How to turn a one-way presentation into a conversation — inviting input, checking understanding, and keeping people actively involved.

Dialogue Sample

P: We're seeing this pattern consistently across teams. Does that resonate with what you're seeing in your own department?
A: Yes, actually — we had almost the same situation last quarter.
P: That's really useful to hear. I imagine some of you are wondering how we fix it quickly — and that's exactly where I'm going next. But first, let me throw a question to the room: if you had to change just one thing, what would it be?
A: Probably the handoff between teams. That's where things fall apart for us.
P: Perfect — keep that in mind as we go through the next section. And feel free to stop me if anything needs clarifying. You may have already encountered some of these solutions in your own work.

Natural Phrases to Know

To invite input and check in

Does that resonate with what you're seeing? I'd like to invite your thoughts on this. Has anyone seen this in their own experience?

To open up the discussion

Let me throw a question to the room. I imagine some of you are wondering... What would you do differently in this situation?

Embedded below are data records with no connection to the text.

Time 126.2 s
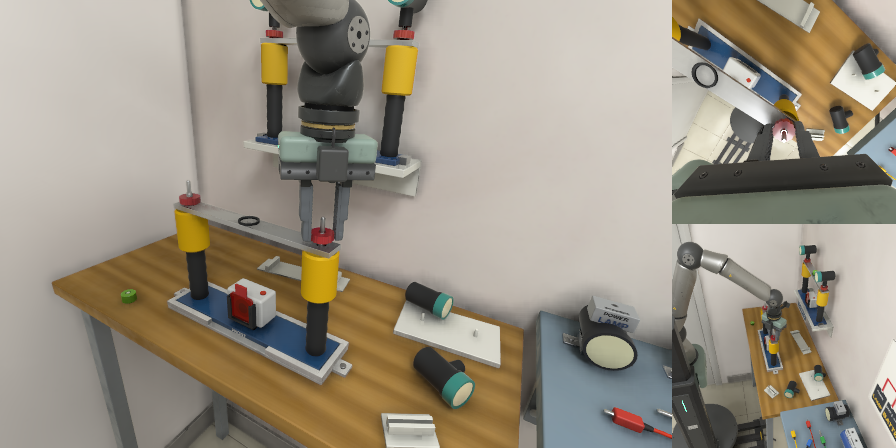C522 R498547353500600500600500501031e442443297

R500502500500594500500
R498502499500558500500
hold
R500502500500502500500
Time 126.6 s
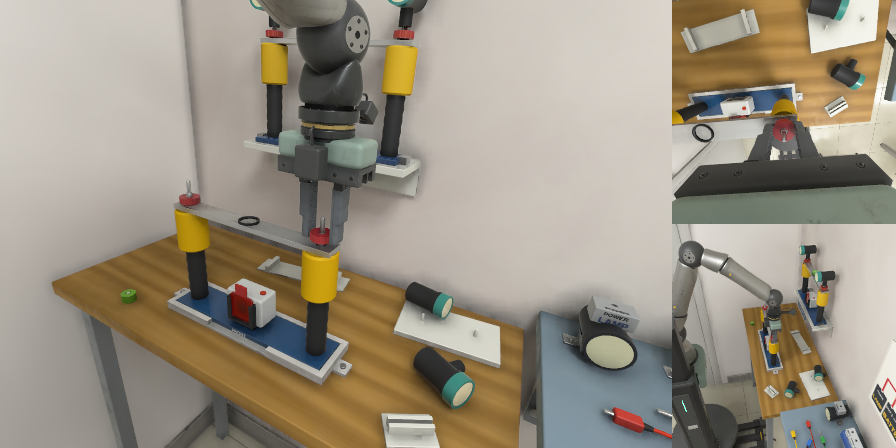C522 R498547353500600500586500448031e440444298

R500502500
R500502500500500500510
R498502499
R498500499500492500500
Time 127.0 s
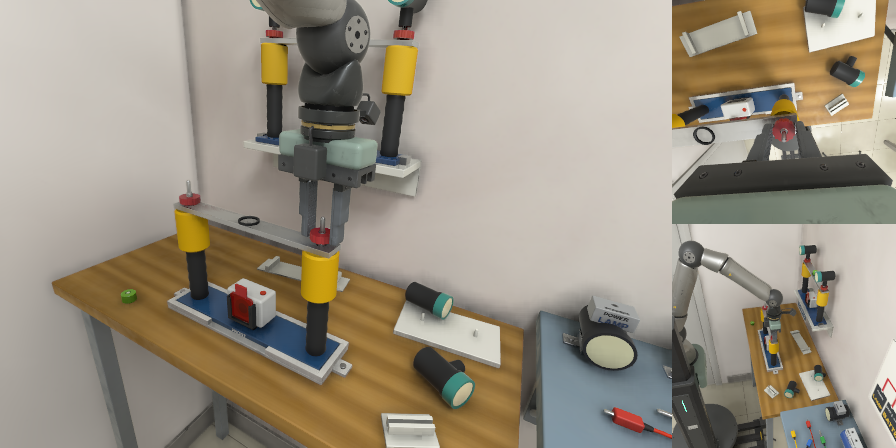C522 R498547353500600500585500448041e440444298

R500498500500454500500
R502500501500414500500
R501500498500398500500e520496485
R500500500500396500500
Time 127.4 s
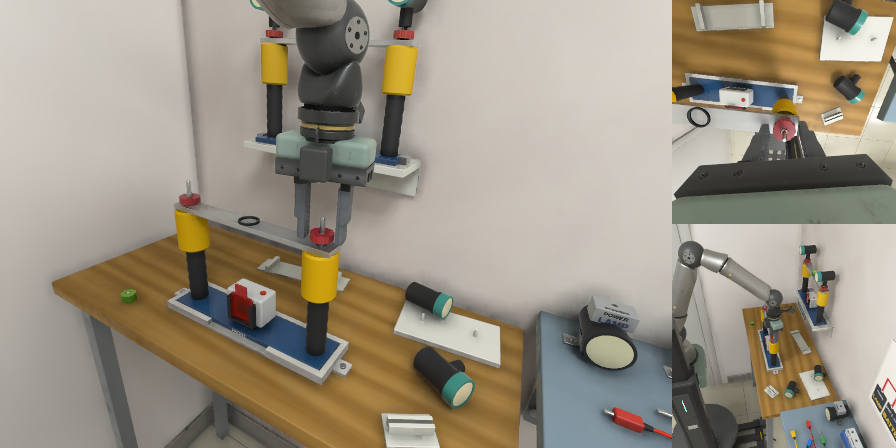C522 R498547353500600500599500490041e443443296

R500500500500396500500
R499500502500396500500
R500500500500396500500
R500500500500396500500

To keep the audience comfortable

Feel free to stop me if anything needs clarifying. You may have already encountered this in your own experience. There are no wrong answers here — I'm curious what you think.

Your Turn — Fill in the Blanks

You are the Presenter. Use the phrases above to complete your lines.

P:
A: Honestly, yes — this has been a problem for us too.
P:
A: I think the issue is that no one owns the decision.